Alleo Health System acquired AMC Hospice in July for an undisclosed sum, marking Alleo’s first expansion into the Alabama market. Alleo Health System was formed last year when Hospice of Chattanooga rebranded its network of hospice and palliative care providers, which cares for patients in nearly 30 counties in Tennessee, Georgia, North Carolina and Alabama.

Alleo is also the parent company of Hospice of Chattanooga, Palliative Care Services, Good Shepherd Hospice, Comprehensive Care, Upper Cumberland Hospice and Palliative Care Services, and Kangaroo Kidz. 

According to the U.S. Centers for Disease Control and Prevention (CDC), nearly half of hospice patients on long-term care services were diagnosed with Alzheimer’s disease or other forms of dementia in 2015, though those conditions may not have been the patient’s primary terminal illness diagnosis.

The Alzheimer’s Association reported that the estimated 5.6 million people 65 and older living with age-based dementia is expected to almost triple by 2050, along with the roughly 16 million caring for them.

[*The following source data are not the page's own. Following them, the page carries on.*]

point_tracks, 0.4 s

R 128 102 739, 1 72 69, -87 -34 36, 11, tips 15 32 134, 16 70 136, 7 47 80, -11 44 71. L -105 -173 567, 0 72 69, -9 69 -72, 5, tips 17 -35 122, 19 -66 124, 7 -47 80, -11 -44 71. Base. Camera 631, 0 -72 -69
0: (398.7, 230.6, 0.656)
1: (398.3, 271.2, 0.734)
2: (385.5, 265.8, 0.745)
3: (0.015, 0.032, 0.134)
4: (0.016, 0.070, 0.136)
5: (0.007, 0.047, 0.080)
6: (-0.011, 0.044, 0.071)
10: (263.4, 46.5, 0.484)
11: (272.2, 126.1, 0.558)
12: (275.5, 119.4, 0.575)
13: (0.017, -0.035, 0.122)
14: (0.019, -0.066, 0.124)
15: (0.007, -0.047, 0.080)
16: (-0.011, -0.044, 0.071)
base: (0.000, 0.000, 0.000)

Among nursing home residents in particular, those with advanced dementia often receive burdensome interventions at the end-of-life rather than palliative care or hospice care, particularly among male patients, research has found.

“We’re proud to offer personalized, individualized care to really get to know patients and their families while providing caregiver and family assistance,” said Tracy Wood, president and CEO of Alleo Health System. “The Memorable Journey program’s goal is to reduce anxiety and agitation for our patients, while also giving comfort to our families and facility partners.”